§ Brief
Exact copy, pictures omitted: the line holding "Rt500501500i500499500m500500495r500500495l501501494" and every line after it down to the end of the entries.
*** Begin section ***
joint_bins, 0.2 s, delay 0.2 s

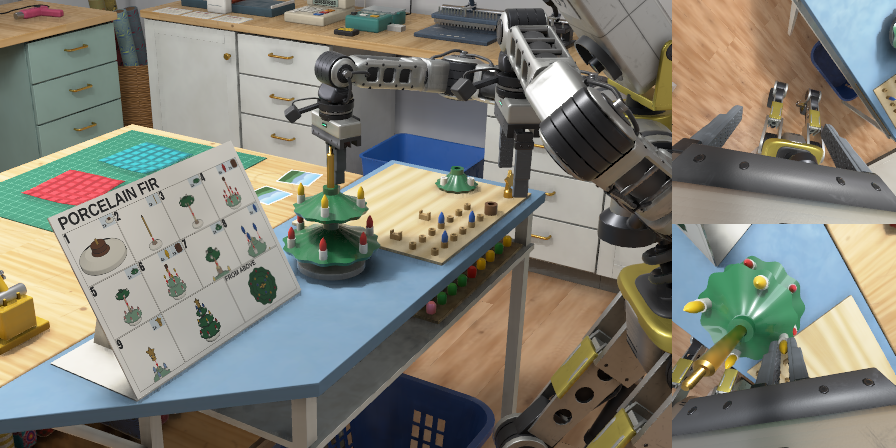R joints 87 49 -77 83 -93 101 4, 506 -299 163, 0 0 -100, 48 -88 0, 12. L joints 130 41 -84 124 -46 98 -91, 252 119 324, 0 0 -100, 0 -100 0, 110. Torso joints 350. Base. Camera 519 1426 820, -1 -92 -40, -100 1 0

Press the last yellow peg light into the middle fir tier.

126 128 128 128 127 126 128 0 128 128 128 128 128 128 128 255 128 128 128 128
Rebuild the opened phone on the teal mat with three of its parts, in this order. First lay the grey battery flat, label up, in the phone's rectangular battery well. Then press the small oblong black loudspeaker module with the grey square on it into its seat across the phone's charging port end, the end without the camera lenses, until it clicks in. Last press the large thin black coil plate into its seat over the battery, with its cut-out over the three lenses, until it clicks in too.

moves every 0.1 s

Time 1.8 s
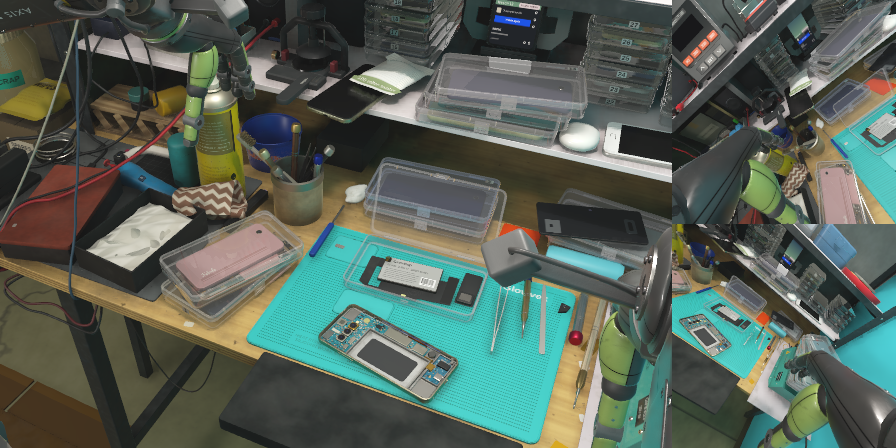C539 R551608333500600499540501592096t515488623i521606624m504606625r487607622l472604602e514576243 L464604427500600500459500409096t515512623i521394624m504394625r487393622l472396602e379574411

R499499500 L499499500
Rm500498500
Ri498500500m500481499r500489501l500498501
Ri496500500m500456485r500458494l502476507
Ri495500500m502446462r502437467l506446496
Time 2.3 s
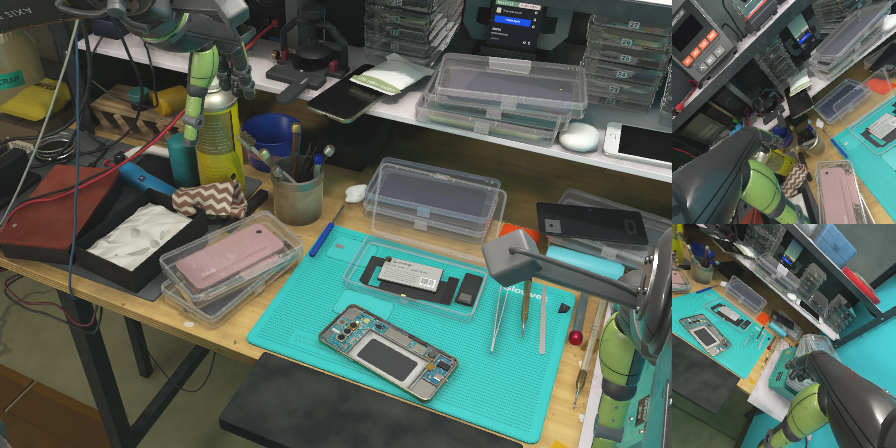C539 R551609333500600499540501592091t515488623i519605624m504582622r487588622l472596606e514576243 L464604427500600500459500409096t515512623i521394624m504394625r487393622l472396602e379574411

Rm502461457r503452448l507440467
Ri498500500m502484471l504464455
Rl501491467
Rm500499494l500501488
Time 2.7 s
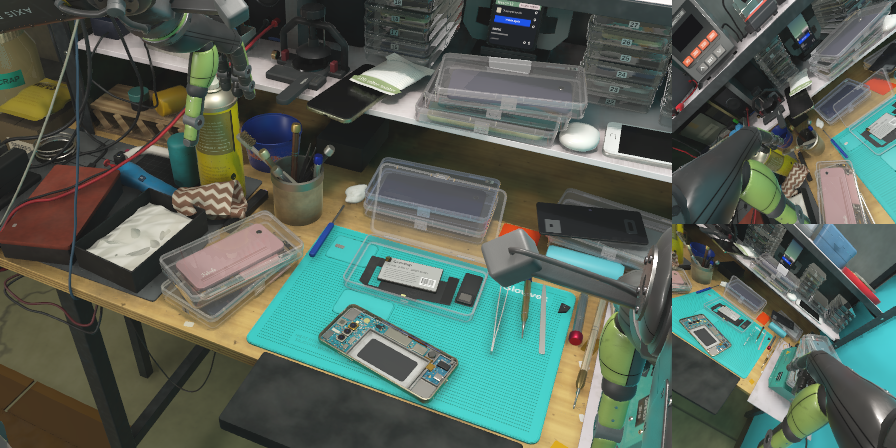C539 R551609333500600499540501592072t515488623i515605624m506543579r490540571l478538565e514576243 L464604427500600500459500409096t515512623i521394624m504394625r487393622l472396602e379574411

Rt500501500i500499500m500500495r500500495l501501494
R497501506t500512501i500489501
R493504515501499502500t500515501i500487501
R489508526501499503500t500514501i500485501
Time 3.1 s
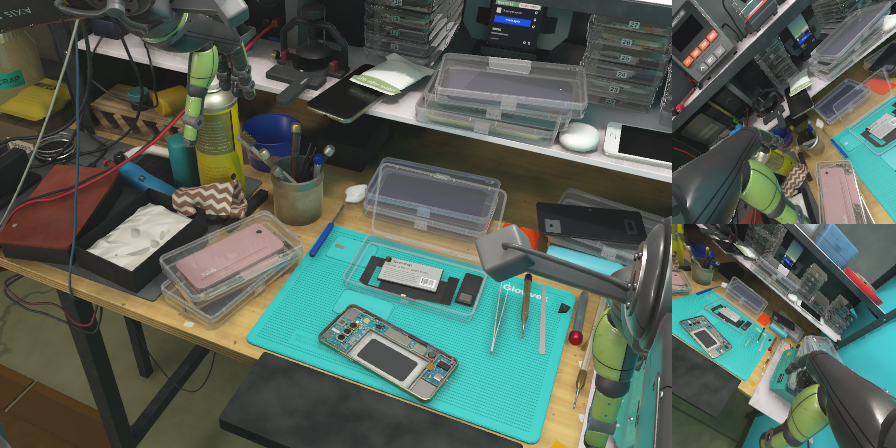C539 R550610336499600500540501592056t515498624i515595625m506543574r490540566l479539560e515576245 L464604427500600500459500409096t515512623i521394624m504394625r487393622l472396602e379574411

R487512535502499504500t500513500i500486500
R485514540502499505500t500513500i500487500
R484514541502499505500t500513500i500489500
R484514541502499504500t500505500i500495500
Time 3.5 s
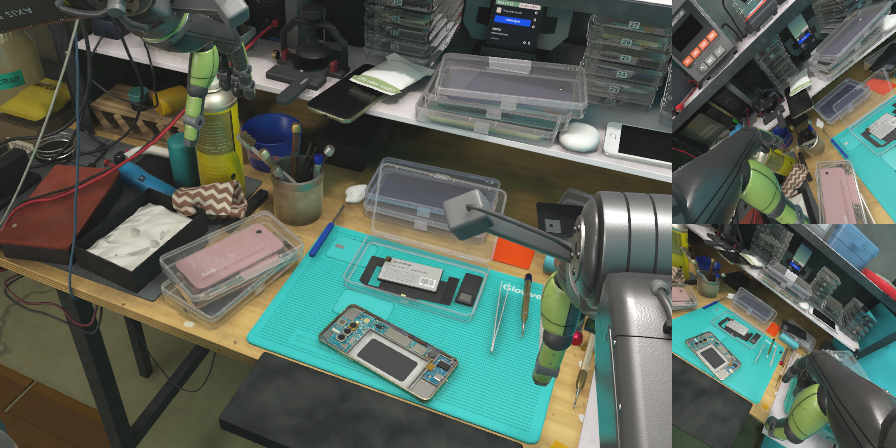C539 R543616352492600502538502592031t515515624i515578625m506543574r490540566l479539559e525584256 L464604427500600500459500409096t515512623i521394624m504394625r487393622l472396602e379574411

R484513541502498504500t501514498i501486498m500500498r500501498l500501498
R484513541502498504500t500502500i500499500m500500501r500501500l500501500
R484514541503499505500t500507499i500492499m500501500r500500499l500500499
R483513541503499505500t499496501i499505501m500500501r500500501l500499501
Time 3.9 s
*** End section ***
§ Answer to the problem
Rt500501500i500499500m500500495r500500495l501501494
R497501506t500512501i500489501
R493504515501499502500t500515501i500487501
R489508526501499503500t500514501i500485501
Time 3.1 s
C539 R550610336499600500540501592056t515498624i515595625m506543574r490540566l479539560e515576245 L464604427500600500459500409096t515512623i521394624m504394625r487393622l472396602e379574411

R487512535502499504500t500513500i500486500
R485514540502499505500t500513500i500487500
R484514541502499505500t500513500i500489500
R484514541502499504500t500505500i500495500
Time 3.5 s
C539 R543616352492600502538502592031t515515624i515578625m506543574r490540566l479539559e525584256 L464604427500600500459500409096t515512623i521394624m504394625r487393622l472396602e379574411

R484513541502498504500t501514498i501486498m500500498r500501498l500501498
R484513541502498504500t500502500i500499500m500500501r500501500l500501500
R484514541503499505500t500507499i500492499m500501500r500500499l500500499
R483513541503499505500t499496501i499505501m500500501r500500501l500499501
Time 3.9 s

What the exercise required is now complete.